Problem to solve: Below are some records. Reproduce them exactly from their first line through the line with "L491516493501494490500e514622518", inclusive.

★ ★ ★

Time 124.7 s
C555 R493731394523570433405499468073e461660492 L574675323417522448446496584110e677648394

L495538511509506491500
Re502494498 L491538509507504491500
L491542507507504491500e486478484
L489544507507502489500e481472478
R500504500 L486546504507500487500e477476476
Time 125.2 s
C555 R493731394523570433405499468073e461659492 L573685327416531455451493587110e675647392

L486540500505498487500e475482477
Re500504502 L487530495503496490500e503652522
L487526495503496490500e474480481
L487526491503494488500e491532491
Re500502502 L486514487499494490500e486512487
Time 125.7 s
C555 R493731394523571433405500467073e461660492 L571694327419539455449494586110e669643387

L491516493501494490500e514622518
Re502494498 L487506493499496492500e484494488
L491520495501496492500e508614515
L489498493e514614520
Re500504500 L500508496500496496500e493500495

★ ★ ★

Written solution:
Time 124.7 s
C555 R493731394523570433405499468073e461660492 L574675323417522448446496584110e677648394

L495538511509506491500
Re502494498 L491538509507504491500
L491542507507504491500e486478484
L489544507507502489500e481472478
R500504500 L486546504507500487500e477476476
Time 125.2 s
C555 R493731394523570433405499468073e461659492 L573685327416531455451493587110e675647392

L486540500505498487500e475482477
Re500504502 L487530495503496490500e503652522
L487526495503496490500e474480481
L487526491503494488500e491532491
Re500502502 L486514487499494490500e486512487
Time 125.7 s
C555 R493731394523571433405500467073e461660492 L571694327419539455449494586110e669643387

L491516493501494490500e514622518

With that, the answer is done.